To generate the GMM model:
#Generate GMM model and fit the data
def gengmm(nc=4, n_iter = 2):
    g = mixture.GMM(n_components=nc)  # number of components
    g.init_params = ""  # No initialization
    g.n_iter = n_iter   # iteration of EM method
    return g
To fit the GMM to the data, just call the .fit method, which will return the GMM with related parameters.

To plot the GMM model:
def plotGMM(g, n, pt):
    delta = 0.025
    x = np.arange(-10, 10, delta)
    y = np.arange(-6, 12, delta)
    X, Y = np.meshgrid(x, y)

    if pt == 1:
        for i in xrange(n):
            Z1 = gaussian_2d(X, Y, g.means_[i, 0], g.means_[i, 1], g.covars_[i, 0], g.covars_[i, 1])
            plt.contour(X, Y, Z1, linewidths=0.5)

    #print g.means_
    plt.plot(g.means_[0][0],g.means_[0][1], '+', markersize=13, mew=3)
    plt.plot(g.means_[1][0],g.means_[1][1], '+', markersize=13, mew=3)
    plt.plot(g.means_[2][0],g.means_[2][1], '+', markersize=13, mew=3)
    plt.plot(g.means_[3][0],g.means_[3][1], '+', markersize=13, mew=3)
    
    #plot the GMM with mixing parameters (weights)
    #i=0
    #Z2= g.weights_[i]*gaussian_2d(X, Y, g.means_[i, 0], g.means_[i, 1], g.covars_[i, 0], g.covars_[i, 1])
    #for i in xrange(1,n):
    #    Z2 = Z2+ g.weights_[i]*gaussian_2d(X, Y, g.means_[i, 0], g.means_[i, 1], g.covars_[i, 0], g.covars_[i, 1])
    #plt.contour(X, Y, Z2)


The main function:
obs = gendata()
fig = plt.figure(1)
g = gengmm(4, 100)
g.fit(obs)
plt.plot(obs[:, 0], obs[:, 1], '.', markersize=3)
plotGMM(g, 4, 0)
plt.title('Gaussian Mixture Model')
plt.show()


To intuitively show how EM approach works, Gaussian mixtures fitted in different iterations can be plotted:
g = gengmm(4, 1)
g.fit(obs)
plt.plot(obs[:, 0], obs[:, 1], '.', markersize=3)
plotGMM(g, 4, 1)
plt.title('Gaussian Models (Iter = 1)')
plt.show()

g = gengmm(4, 5)
g.fit(obs)
plt.plot(obs[:, 0], obs[:, 1], '.', markersize=3)
plotGMM(g, 4, 1)
plt.title('Gaussian Models (Iter = 5)')
plt.show()

g = gengmm(4, 20)
g.fit(obs)
plt.plot(obs[:, 0], obs[:, 1], '.', markersize=3)
plotGMM(g, 4, 1)
plt.title('Gaussian Models (Iter = 20)')
plt.show()

g = gengmm(4, 100)
g.fit(obs)
plt.plot(obs[:, 0], obs[:, 1], '.', markersize=3)
plotGMM(g, 4, 1)
plt.title('Gaussian Models (Iter = 100)')
plt.show()

The plot of different iterations in EM method shows in the following, one can see that the Gaussian models are incrementally updated and refined to fit the data. Both the means (cross markers in the figure) and covariances (curves in the figures) are updated during the iteration, until the approach converges.

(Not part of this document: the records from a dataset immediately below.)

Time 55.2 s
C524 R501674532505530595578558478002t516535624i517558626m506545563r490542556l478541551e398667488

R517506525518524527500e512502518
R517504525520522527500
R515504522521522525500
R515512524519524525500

                        Figure 4 Gaussian Mixture Model fitted using different EM iterations. 

If we consider the GMM with the weights (Mixing parameters \(\pi\)), the plotting is shown like the following figure:


                 Figure 5 Gaussian Mixture Model after iterations of EM approach (draw with weights)